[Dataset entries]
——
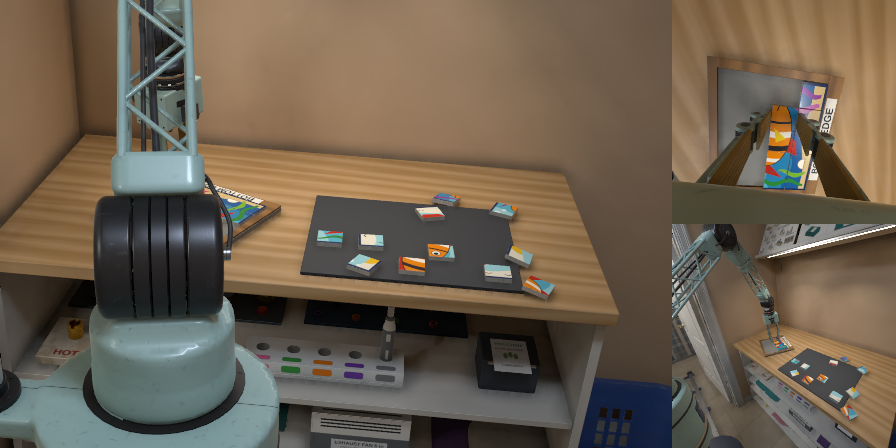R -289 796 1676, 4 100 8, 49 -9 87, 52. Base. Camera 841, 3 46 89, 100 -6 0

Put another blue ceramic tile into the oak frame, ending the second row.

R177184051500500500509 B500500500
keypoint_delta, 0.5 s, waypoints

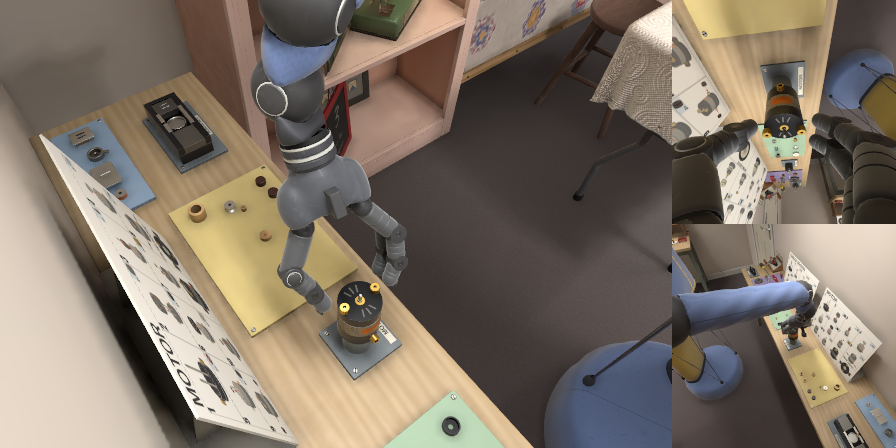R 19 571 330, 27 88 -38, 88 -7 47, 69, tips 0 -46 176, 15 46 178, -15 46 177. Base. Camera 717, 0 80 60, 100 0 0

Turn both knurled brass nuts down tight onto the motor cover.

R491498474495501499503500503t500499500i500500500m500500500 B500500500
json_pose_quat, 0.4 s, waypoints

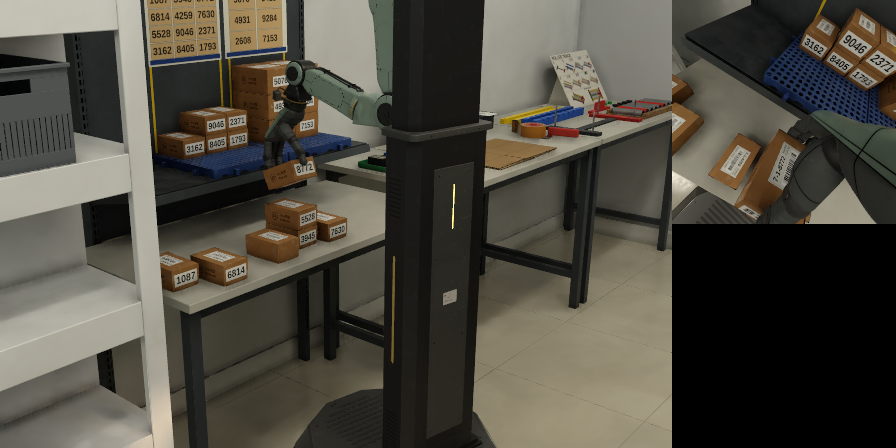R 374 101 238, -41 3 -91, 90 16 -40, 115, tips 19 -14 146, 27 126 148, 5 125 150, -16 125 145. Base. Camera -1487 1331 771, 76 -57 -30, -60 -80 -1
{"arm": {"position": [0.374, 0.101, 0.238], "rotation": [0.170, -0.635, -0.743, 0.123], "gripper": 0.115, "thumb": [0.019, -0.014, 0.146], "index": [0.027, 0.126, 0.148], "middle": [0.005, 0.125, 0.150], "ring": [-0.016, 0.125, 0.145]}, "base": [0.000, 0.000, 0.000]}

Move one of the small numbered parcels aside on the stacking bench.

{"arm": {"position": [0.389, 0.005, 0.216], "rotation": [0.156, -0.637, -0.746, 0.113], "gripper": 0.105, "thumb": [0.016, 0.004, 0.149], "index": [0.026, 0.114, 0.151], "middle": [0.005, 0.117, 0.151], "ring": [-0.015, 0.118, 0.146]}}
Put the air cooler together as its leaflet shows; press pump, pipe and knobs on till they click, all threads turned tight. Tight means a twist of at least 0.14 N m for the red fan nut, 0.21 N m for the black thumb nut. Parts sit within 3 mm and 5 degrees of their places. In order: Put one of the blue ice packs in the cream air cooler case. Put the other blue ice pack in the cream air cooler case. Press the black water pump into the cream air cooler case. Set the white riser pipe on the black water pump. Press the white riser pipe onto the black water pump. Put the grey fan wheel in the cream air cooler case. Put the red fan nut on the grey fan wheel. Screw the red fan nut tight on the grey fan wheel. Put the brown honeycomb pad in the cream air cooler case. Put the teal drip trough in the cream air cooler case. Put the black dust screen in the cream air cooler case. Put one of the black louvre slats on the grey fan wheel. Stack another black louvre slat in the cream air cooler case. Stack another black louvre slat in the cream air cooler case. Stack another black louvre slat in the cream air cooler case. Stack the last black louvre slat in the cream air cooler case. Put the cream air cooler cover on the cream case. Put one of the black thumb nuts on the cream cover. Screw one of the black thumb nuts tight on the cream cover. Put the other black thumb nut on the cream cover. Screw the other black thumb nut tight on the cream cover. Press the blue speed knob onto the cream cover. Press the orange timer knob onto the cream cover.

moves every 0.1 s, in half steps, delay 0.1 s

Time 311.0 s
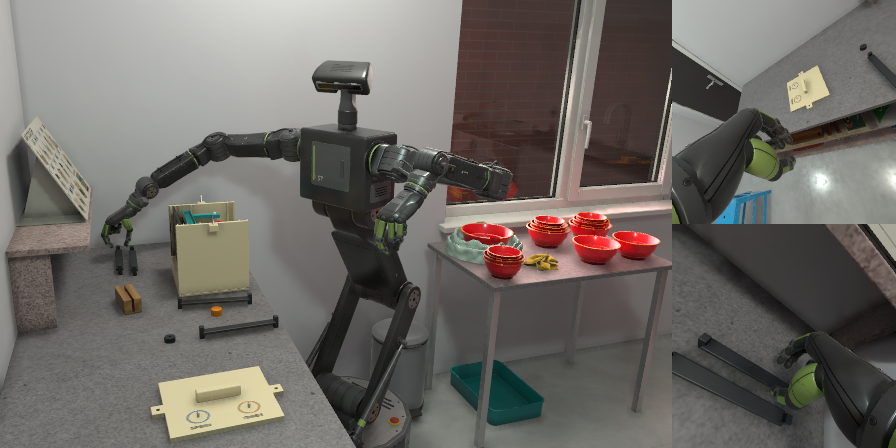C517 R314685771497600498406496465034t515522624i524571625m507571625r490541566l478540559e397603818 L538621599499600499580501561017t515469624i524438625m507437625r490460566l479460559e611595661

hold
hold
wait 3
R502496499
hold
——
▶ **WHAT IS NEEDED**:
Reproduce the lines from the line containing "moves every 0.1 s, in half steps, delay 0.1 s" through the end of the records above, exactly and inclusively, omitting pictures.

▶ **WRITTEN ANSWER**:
moves every 0.1 s, in half steps, delay 0.1 s

Time 311.0 s
C517 R314685771497600498406496465034t515522624i524571625m507571625r490541566l478540559e397603818 L538621599499600499580501561017t515469624i524438625m507437625r490460566l479460559e611595661

hold
hold
wait 3
R502496499
hold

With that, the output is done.